That small exchange between us had been the most decent conversation we had had with each other in a long time. No false apologies or accusations, just honest pleading. Rory's need for his brother took me back to all the laughter we shared growing up and how Rory and Bobby defended each other at all costs. I couldn't allow my issues to come between that. I would stay out of their way for now.
“Fine. Fine. He can stay.”
“Thank you,” Rory said, placing a soft kiss on my shoulder before heading back out to resume playing catch-up with his prodigal brother.
I stared at my foggy reflection in the mirror as I ran the shower. Finally alone, the overwhelming reality of Bobby's return began to sink in. While I fully intended on taking the shower, my main goal was the privacy the bathroom afforded me as I rummaged through the medicine cabinet for something to ease my nerves. My shaky hands slipped as I opened the bottle of Miltown and it tumbled, letting the only two pills left fall into the drain. Those pills were what got me through particularly rough days. Lately, I had been taking them more frequently.

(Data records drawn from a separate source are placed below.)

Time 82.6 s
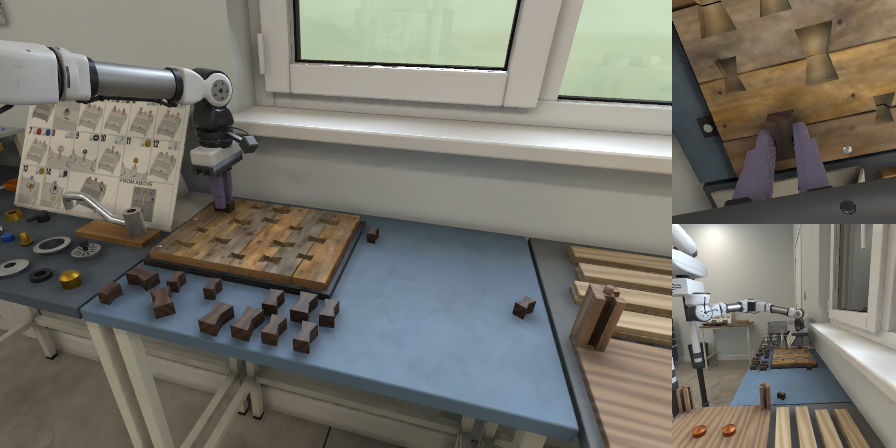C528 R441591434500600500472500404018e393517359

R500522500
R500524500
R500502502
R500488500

Suddenly, I found myself throwing the empty bottle across the bathroom. Covering my mouth with my forearm as I let out a desperate scream. I ripped off my dress, flung the shower curtain open and stepped in, but the water was no relief from the heat that seared me from the inside out.
Bobby was alive.
The reality of those words sunk in. All the implications of his return flooded me. All the things Bobby did and didn't do and what that meant. I finally allowed myself to feel it all, and I collapsed onto the floor of the shower and wept with a mixture of joy and regret.

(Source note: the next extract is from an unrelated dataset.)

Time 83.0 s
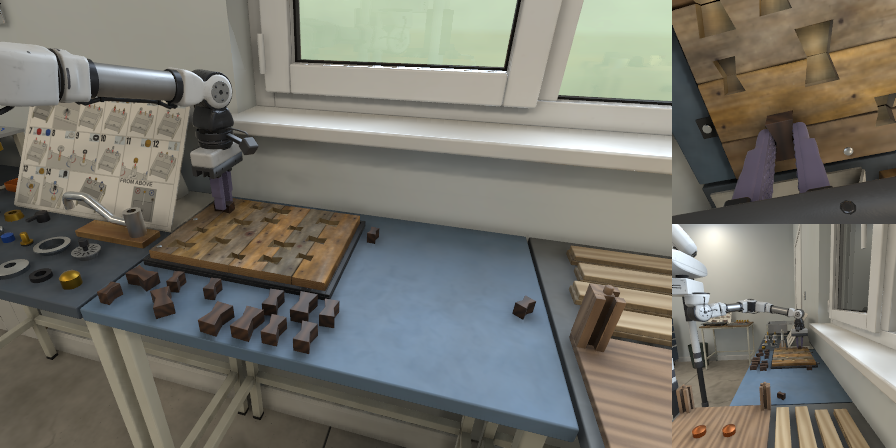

Against my will, I listened to the men converse at the table as I prepared dinner.
Bobby had been shot in the shoulder while in Korea and honorably discharged. Then he traveled the world, using his skills in carpentry and mechanics, along with money he had stowed away before being deployed, to support himself. Stories of adventure, food, and travel filled the hours since the brothers reunited. And yet, Bobby never offered why. Rory never demanded it. He wanted to hear his younger brother speak, that was good enough for now.

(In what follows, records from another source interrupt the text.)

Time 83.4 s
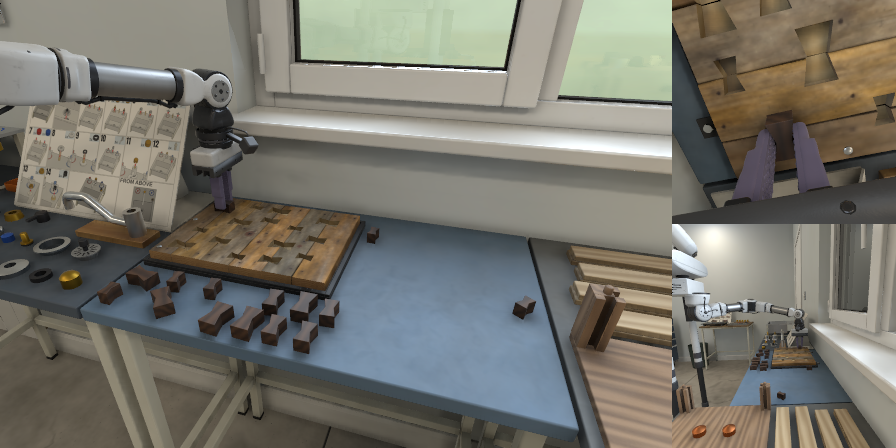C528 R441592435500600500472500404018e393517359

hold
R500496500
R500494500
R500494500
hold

I put the meatloaf and potatoes down on the table, which was my cost of admission into the conversation.
“This is delicious, Lil,” Bobby declared after taking the first bite.
I nodded robotically. Just because I would step out of the way for Rory, didn't mean I would do so for myself.
“So, Ro, I feel like I've been talking about myself non-stop. What about you two? I don't see any little Rories and Lils crawling around yet.”
I gripped my fork a little tighter.
“Yeah, well, we're taking our time. I'm really busy with work at Generate. Climbing that ladder. I'm up for a promotion soon so I've been putting in some long hours. This heatwave has generator sales booming like you wouldn’t believe.”
I scoffed at his comment, not even realizing how loud I was.
The table went silent as both men looked at me, surprised by my reaction. Since I had already made my feelings apparent and was feeling particularly raw, I went full speed ahead.
“Can't we be honest with Bobby? After all, he is family,” I stated sardonically. I directed my next words at Bobby, shifting to an emotionless tone. “We've been trying for years and it hasn't happened. It will, but it hasn't.”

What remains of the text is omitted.